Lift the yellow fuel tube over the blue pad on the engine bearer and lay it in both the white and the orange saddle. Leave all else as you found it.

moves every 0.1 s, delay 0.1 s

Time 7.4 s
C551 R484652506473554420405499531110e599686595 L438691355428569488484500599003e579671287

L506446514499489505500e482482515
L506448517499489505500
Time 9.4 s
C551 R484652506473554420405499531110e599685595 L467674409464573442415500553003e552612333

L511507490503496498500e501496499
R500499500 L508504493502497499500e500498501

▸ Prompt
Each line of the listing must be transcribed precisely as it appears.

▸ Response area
Lift the yellow fuel tube over the blue pad on the engine bearer and lay it in both the white and the orange saddle. Leave all else as you found it.

moves every 0.1 s, delay 0.1 s

Time 7.4 s
C551 R484652506473554420405499531110e599686595 L438691355428569488484500599003e579671287

L506446514499489505500e482482515
L506448517499489505500
Time 9.4 s
C551 R484652506473554420405499531110e599685595 L467674409464573442415500553003e552612333

L511507490503496498500e501496499
R500499500 L508504493502497499500e500498501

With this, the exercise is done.